I’m not going for nice and stable. Not a huge new learning, but a good reminder.

When I was 26 I broke up with my long-term boyfriend. Till today, he was the kindest and smartest boyfriend I’ve ever had. He was funny, extremely caring, interested in the world, successful (while still having a life!), wanted children …. the perfect guy. We dated for almost 5 years. Until I felt that he was about to propose soon. He started talking more and more about the house we’d buy in Munich’s suburbs, or careers, family life etc. I saw my life flying by in front of my eyes. I wasn’t ready. Today, he has a wife, child and most likely the house in the suburb as well.

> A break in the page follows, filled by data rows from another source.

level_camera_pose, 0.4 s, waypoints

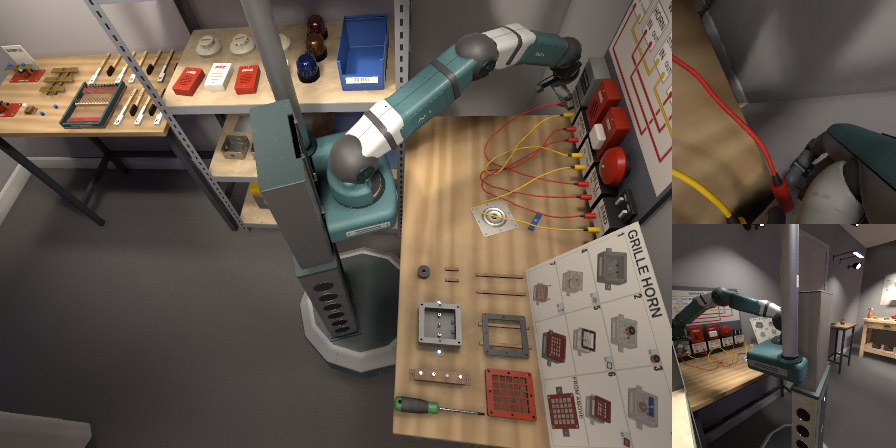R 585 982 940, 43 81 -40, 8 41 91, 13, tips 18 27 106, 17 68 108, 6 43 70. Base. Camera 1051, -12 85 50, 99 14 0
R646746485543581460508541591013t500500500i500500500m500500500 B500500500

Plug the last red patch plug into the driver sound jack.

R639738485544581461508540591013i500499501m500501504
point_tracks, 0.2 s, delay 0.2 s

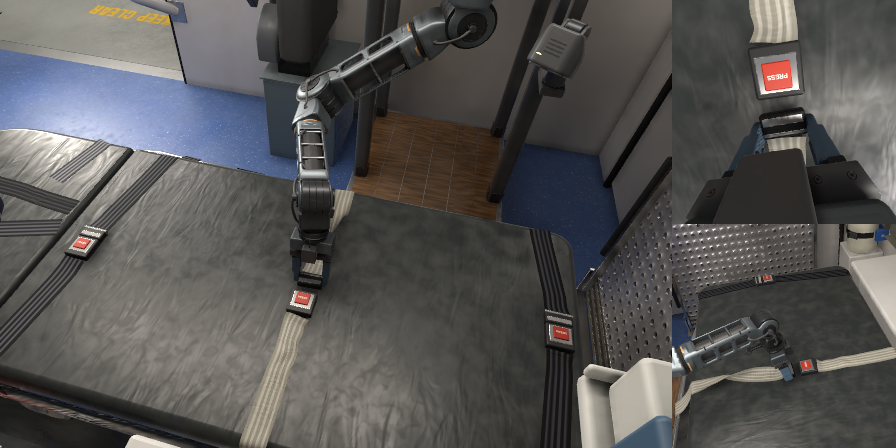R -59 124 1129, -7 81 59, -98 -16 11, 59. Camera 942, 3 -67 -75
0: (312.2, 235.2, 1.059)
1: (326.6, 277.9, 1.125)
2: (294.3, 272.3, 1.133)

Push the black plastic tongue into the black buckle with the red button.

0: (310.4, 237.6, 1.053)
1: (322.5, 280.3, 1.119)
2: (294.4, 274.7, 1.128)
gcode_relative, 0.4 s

And me? Still not ready for that type of life. Any maybe never ready. It’s just the vision I have for myself. I want to settle, yes. But I’m not going for “too nice”, “too predicable”, “too stable”….dare I say “too boring”

Ivan was the definition of the above. Senior engineer at on of Germany’s largest companies – has been there for a decade and loves the stability. Divorced with 2 children, goes on vacation twice a year, has bought a house because that’s what you do, didn’t appreciate his ex-wife spending too much money.

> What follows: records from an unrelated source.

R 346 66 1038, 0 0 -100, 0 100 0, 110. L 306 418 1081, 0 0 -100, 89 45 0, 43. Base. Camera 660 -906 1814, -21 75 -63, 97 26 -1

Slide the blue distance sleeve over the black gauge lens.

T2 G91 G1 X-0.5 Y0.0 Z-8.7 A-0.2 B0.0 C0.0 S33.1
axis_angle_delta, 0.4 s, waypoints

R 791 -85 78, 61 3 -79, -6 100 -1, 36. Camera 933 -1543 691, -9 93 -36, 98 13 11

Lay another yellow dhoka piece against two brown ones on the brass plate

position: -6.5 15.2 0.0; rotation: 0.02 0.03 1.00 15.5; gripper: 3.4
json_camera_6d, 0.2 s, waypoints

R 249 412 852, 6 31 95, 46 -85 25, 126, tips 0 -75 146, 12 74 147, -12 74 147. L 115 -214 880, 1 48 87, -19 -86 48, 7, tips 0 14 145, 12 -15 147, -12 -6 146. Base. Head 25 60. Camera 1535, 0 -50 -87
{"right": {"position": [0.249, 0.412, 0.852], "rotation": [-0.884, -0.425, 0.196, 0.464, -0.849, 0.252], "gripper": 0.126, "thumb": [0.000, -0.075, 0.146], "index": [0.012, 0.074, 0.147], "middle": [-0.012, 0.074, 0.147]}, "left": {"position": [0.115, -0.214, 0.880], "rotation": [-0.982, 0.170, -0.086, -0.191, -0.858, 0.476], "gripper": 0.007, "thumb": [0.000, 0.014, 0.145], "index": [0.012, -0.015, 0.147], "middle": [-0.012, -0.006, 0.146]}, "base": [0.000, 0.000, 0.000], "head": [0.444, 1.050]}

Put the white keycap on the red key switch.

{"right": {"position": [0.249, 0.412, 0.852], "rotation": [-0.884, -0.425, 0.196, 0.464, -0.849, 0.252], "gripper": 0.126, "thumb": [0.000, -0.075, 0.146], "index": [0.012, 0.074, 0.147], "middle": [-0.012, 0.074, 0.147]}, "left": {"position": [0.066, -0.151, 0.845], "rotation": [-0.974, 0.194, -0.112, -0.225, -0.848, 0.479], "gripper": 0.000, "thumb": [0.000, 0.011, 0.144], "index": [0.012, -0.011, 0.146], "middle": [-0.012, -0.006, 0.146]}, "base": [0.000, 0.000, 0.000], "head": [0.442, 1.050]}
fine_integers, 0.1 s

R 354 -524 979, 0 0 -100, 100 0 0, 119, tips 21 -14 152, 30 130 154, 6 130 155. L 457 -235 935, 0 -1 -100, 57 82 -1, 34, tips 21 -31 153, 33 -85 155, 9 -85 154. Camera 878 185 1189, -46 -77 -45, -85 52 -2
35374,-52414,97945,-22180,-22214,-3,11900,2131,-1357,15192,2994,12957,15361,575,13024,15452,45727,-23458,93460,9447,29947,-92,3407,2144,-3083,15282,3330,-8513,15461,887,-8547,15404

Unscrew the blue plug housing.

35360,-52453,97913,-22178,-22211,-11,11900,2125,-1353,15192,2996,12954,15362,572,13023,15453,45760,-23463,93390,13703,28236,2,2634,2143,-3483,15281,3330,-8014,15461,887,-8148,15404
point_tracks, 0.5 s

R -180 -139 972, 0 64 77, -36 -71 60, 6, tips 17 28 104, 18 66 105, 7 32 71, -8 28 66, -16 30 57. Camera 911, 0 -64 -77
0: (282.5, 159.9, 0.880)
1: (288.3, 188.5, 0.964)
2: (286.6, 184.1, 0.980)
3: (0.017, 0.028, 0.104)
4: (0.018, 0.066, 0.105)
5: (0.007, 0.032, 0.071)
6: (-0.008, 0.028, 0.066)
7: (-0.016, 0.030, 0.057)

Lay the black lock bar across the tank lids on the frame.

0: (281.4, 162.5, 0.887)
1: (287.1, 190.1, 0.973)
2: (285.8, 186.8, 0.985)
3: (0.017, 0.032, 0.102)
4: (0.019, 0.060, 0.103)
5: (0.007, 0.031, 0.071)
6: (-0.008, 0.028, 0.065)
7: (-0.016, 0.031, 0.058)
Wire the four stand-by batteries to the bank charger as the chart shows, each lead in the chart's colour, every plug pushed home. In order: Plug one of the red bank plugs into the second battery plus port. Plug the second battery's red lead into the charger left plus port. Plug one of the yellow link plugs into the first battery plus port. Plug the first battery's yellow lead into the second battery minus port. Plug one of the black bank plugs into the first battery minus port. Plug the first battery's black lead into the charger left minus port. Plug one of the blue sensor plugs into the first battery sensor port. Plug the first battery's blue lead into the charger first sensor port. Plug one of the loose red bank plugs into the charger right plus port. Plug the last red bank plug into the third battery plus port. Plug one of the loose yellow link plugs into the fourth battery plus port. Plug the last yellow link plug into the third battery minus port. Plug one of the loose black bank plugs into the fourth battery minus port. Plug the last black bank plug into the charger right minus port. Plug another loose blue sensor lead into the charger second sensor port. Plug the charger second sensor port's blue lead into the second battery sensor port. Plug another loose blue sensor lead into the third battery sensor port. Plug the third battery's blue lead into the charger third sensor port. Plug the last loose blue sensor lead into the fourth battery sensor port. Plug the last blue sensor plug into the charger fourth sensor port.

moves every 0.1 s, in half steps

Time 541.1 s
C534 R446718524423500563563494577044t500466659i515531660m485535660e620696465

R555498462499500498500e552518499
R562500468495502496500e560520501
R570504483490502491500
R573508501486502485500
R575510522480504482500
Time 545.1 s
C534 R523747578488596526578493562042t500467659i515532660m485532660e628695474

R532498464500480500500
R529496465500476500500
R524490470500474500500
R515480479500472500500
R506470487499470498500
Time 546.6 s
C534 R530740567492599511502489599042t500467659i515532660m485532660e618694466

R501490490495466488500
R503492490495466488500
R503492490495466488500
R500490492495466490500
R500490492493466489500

We met for après-work drinks. It was a very nice evening, but I played a role. I gave him the answers he wanted to hear because he was nice and I knew we wouldn’t see each other again. It was the easiest way out. I couldn’t help but wonder why I didn’t ask him more questions before meeting. What could I have asked that would have indicated him being “too stable” for me? Without filtering out people too quickly. Is it the dreams in life? The biggest rule he has ever broken? The risks he has taken? What he’s looking for in a woman? His biggest strengths? I’m not sure yet, but will explore further!